Impfstoff: Es handelt sich um einen Totimpfstoff. Er besteht aus Teilen der Hülle der Bakterien. Erhältlich sind ein sogenannter Konjugatimpfstoff und ein Polysaccharidimpfstoff. Ersterer richtet sich gegen die auf der Zellwand der Bakterien sitzenden großen Zuckermoleküle. Zudem sind Trägereiweiße im Impfstoff enthalten (7-valenter Pneumokokken-Konjugatimpstoff). Beim Polysaccharidimpfstoff fehlen die Trägereiweiße (23-valenter Polysaccharidimpfstoff). Vorteil des Konjugatimpstoffes ist, dass er vor allem bei sehr jungen Patienten eine bessere Immunantwort auslöst. Der Polysaccharidimpfstoff deckt mehr Serotypen der Bakterien ab und ist günstiger.

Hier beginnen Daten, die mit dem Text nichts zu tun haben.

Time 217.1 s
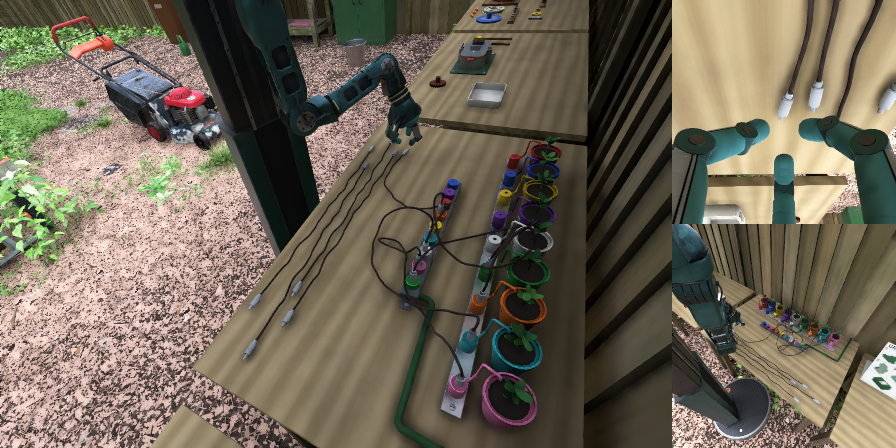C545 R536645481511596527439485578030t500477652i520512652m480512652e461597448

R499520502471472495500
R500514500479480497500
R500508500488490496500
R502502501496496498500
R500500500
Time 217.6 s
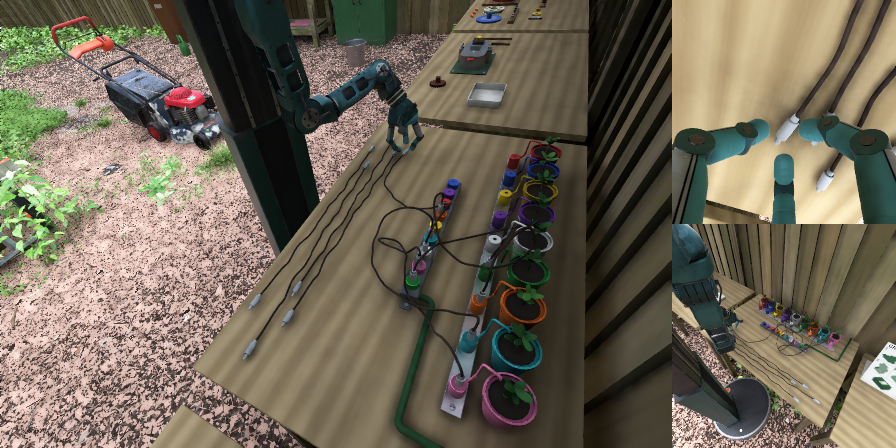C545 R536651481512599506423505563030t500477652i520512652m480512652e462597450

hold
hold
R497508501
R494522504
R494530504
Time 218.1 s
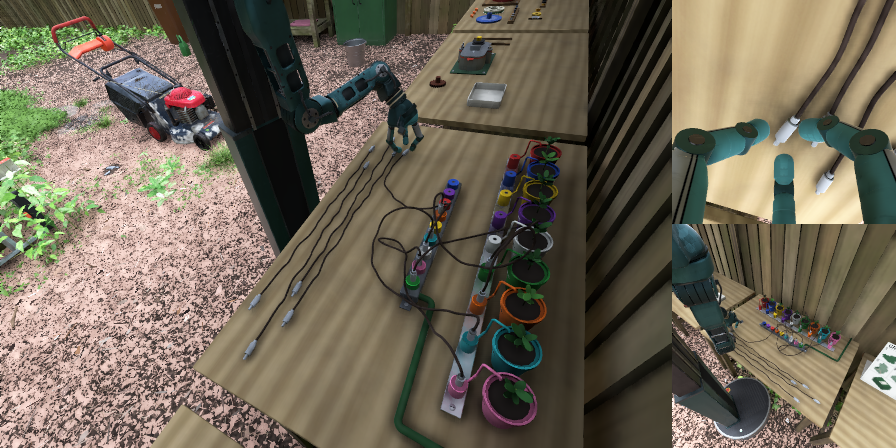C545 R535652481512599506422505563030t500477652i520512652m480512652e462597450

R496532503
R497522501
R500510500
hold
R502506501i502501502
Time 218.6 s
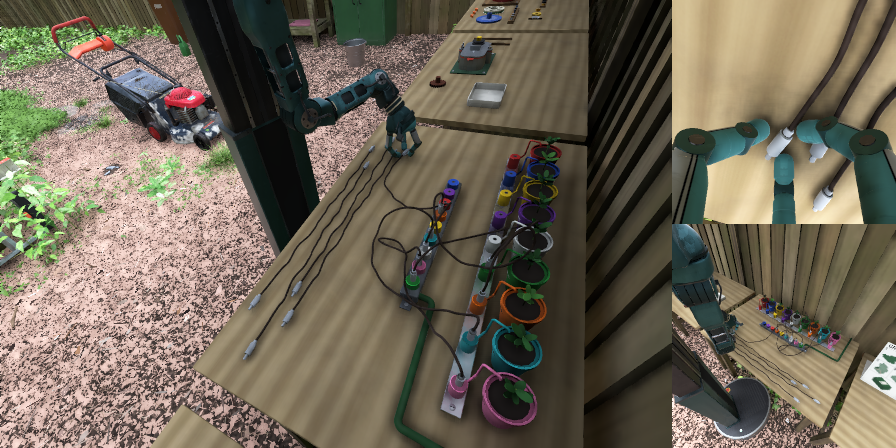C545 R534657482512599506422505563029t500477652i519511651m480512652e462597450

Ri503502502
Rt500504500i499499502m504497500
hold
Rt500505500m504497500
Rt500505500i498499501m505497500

Impfhäufigkeit: Eine Grundimmunisierung mit vier Impfungen findet ab dem 2. Lebensmonat statt.
Bei Senioren ab dem 60. Lebensjahr oder Personen mit erhöhtem Risiko wird einmal geimpft und circa alle sechs Jahre aufgefrischt.
Impfreaktionen: Es können Schmerzen, Rötungen und Schwellungen an der Impstelle auftreten. Selten kommt es auch zu Temperaturerhöhungen, Mattigkeit sowie Kopf- und Gliederschmerzen.
Selten treten bei beiden Impfstoffen Überempfindlichkeitsreaktionen auf, sehr selten allergische Reaktionen vom Soforttyp.
Kontraindikationen: Beim Konjugatimpstoff sind Anfallsleiden oder Fieberkrämpfe in der Vorgeschichte Gegenanzeigen, beim Polysaccharidimpfstoff können eine schwere Pneumokokkenerkrankung weniger als sechs Jahre vor der Impfung heftige (lokale) Reaktionen auslösen.